‘Crikey Moses, what the hell’s going on over there?’ my splendid international listeners must be wondering. ‘Britain looks like a pair of tangled headphones covered in unidentified soiling that have been found at the bottom of a crud-filled handbag, with one earpiece snapped off and the other one stuffed with wax. What a terrible mess! But it’s okay, I’m sure the Brits themselves know what is going on. They must know what is going on.’
Tell you what, splendid international listeners. I’m going to hold a referendum on whether we Brits know what is going on right now.
So, what you are reading and seeing in the Media – images of a smouldering British wasteland filled with vultures, clowns and flying pigs – is exactly what it feels like.
It seems we’ve learnt the hard way that when you give a very hungry dog a bone, he might just eat it.
Whichever box we crossed on Thursday 23rd June, it is fairly unanimously acknowledged that the immediate outcome has been, how shall I put it, PRETTY SHITTING DIABOLICAL, and we’re now floundering in the smelly discombobulation of an Unexprectit.
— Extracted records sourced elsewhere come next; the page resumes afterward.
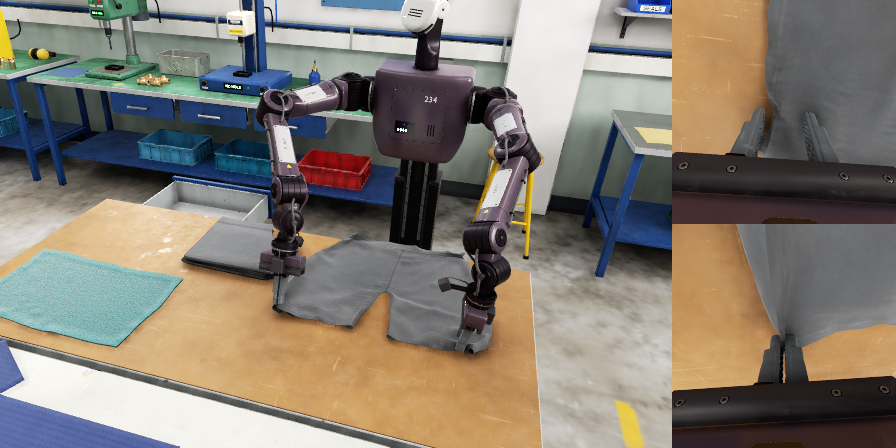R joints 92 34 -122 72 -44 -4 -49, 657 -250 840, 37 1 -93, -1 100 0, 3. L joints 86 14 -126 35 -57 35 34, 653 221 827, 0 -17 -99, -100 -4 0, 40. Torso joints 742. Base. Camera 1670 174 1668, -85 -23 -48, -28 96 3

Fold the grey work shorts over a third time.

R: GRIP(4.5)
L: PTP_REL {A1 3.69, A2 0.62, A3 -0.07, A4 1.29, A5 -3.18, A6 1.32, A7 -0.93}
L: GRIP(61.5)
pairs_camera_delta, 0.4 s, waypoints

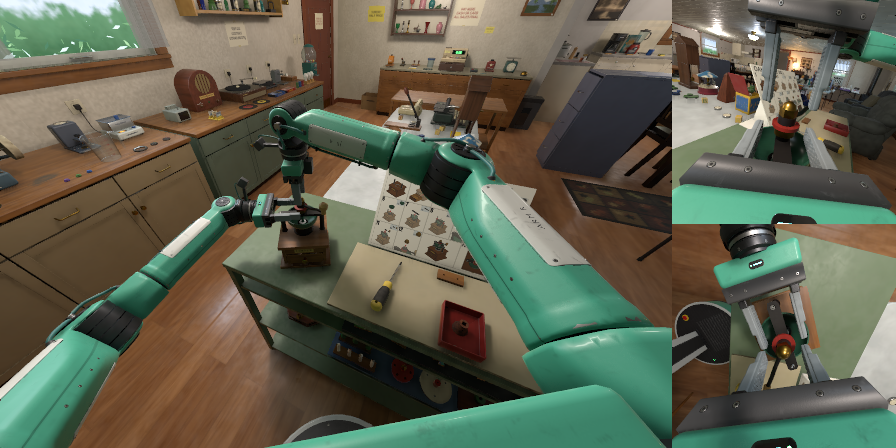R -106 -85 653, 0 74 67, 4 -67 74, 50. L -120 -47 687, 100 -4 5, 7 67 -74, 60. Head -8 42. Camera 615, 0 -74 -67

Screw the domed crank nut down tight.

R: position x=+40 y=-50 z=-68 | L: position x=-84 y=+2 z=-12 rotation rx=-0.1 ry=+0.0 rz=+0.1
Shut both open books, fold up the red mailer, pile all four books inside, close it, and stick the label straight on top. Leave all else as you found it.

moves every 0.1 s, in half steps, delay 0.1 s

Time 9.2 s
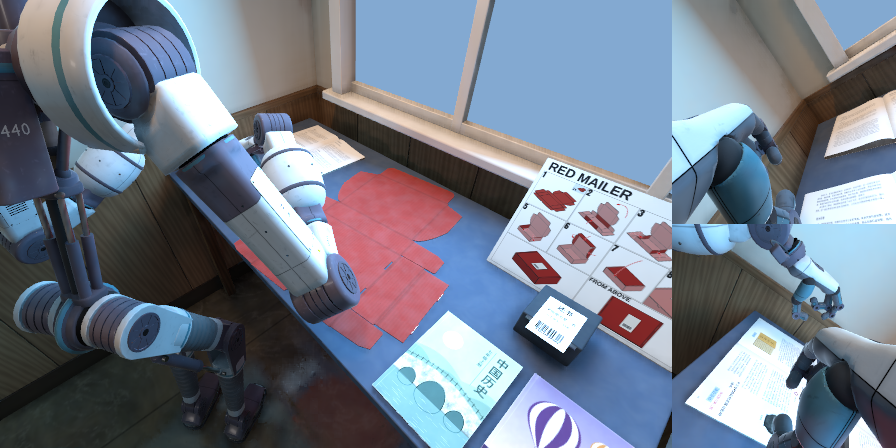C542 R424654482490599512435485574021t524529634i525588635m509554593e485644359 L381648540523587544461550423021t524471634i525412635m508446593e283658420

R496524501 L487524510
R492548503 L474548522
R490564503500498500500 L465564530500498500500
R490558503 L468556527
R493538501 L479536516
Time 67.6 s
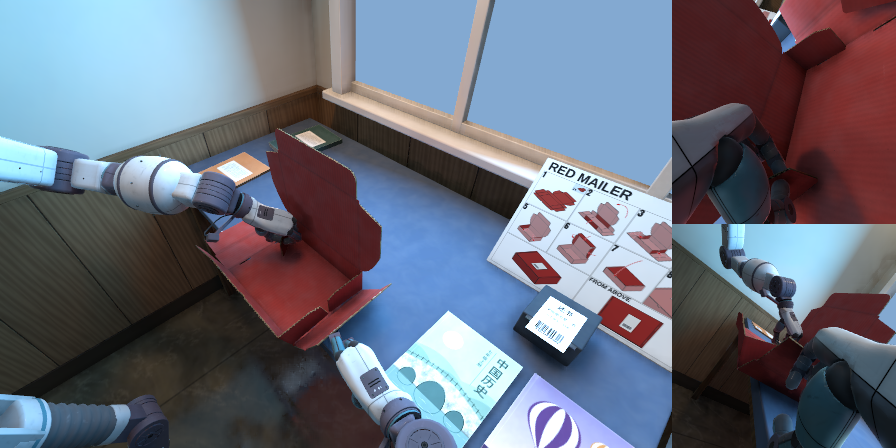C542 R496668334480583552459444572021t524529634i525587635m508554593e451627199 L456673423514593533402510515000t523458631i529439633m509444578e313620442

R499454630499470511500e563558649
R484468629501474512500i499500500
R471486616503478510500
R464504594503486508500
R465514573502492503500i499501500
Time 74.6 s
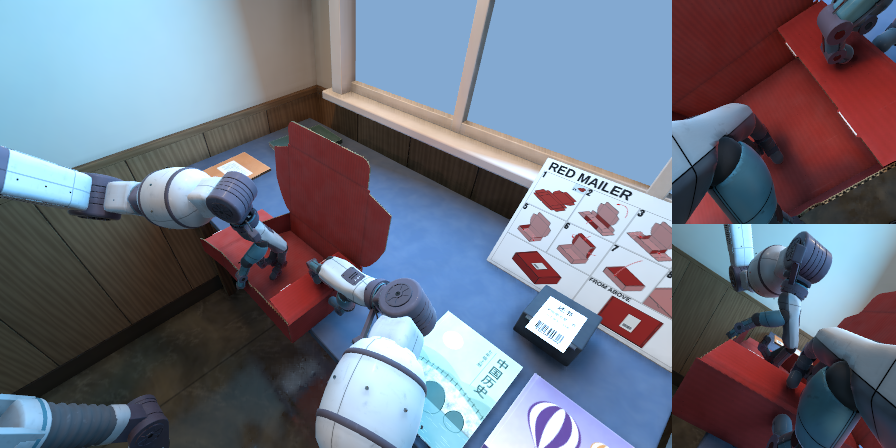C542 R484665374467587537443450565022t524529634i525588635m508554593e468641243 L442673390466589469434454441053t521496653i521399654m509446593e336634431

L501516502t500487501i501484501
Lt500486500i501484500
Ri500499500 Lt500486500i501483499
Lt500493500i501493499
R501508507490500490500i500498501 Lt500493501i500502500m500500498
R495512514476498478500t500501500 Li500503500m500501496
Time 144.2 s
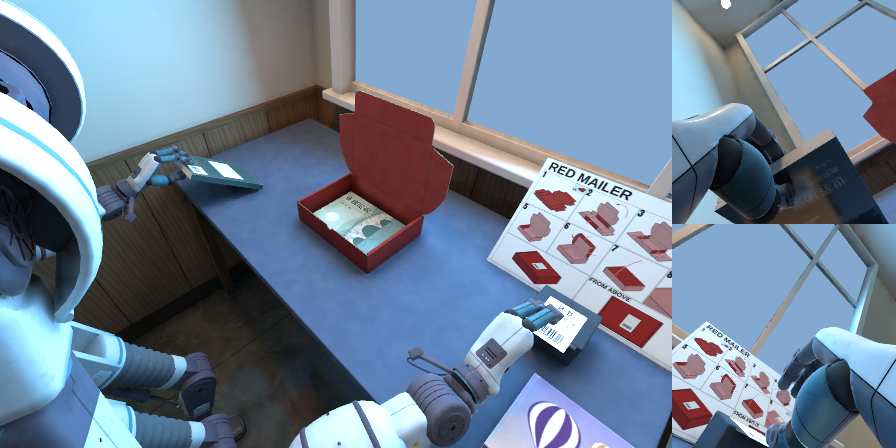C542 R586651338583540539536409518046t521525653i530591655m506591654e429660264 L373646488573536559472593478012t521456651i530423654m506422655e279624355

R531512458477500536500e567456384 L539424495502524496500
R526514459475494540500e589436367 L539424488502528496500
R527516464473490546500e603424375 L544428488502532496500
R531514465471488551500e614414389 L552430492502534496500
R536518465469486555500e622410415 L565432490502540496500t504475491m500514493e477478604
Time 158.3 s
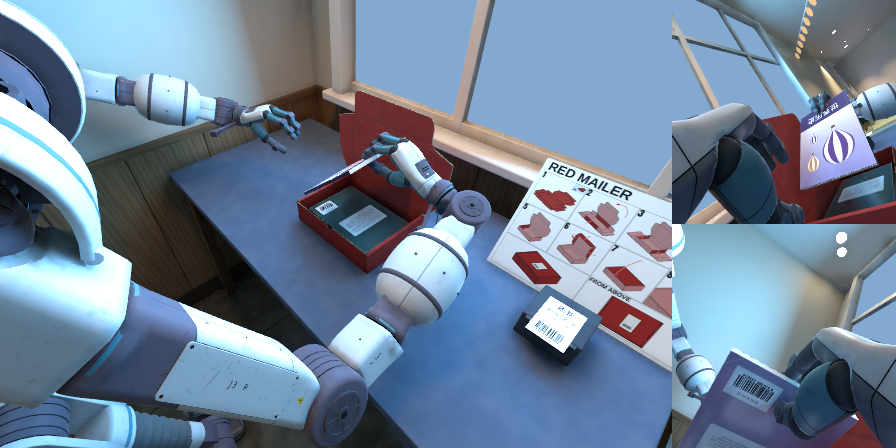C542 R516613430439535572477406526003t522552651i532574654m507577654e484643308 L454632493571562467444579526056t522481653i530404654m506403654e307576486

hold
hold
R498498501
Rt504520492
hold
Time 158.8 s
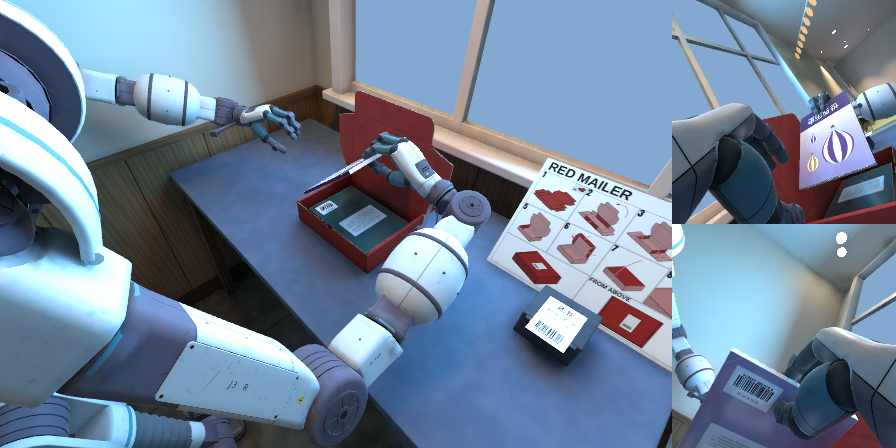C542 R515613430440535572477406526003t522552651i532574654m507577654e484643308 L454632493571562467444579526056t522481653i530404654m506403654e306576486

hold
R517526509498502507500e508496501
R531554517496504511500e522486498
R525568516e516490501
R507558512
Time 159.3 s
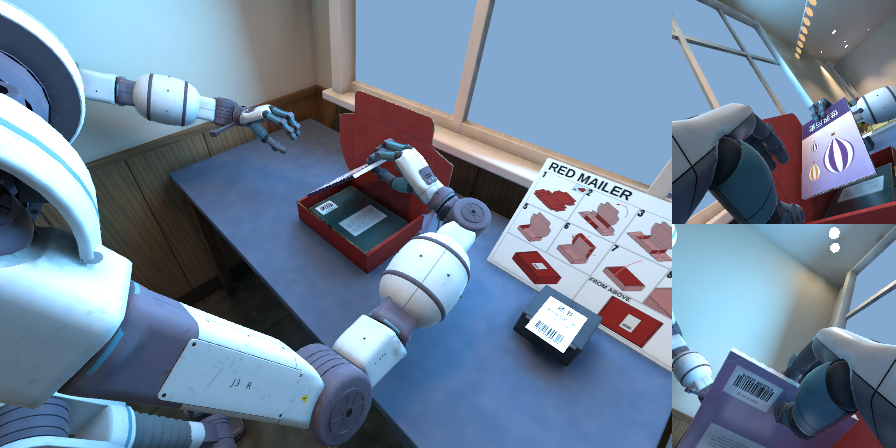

But it’s okay, because we Brits have a remarkable ability to remain positive in the face of adversity. It’s the war spirit. We won’t be dispirited by this chaos and uncertainty and anxiety. We have many things to be positive about.
I mean, look, I know it appears to be terrifying and dangerous now, but at least we have a strong and faithful leader to guide us through the most economically, politically, financially and socially difficult times in recent history.
Oh no wait.
But it’s okay, at least we have strong candidates to guide us through the most economically, politically, financially and socially difficult times in recent history.
Oh no wait.
But it’s okay, at least we have a sensible leader of the Opposition to rise up and present the country with a strong alternative leader to guide us through the most economically, politically, financially and socially difficult times in recent history.
Oh no wait.
But it’s okay, at least everyone who voted Out is sticking by their decision now that we’re Out.
Oh no wait.
But it’s okay, at least all the promises that were made about Brexit are being faithfully kept.
Oh no wait.
But it’s okay, at least we have the football to remind us what a strong footballing nation we are and boost our morale when we need it most.
Oh no wait.
But it’s okay, at least it’s nearly July and it’s high summer and the sunny weather will cheer our dampened spirits.
Oh no wait.
But it’s okay, at least we can pack up and escape the country and seek solace in far away lands.
Oh no wait.
Oh.
Shit.
You have been the first person who has made me laugh out loud since this whole sorry mess landed in our collective lap. I wouldn’t normally plug my own blog in a comment, but you might like to look at my (slightly less funny) take on it all. https://fantasticmetastaticme.wordpress.com/2016/06/28/brexit I’m just hoping that if we all keep calm and try not to kill each other it will all turn out all right in the end.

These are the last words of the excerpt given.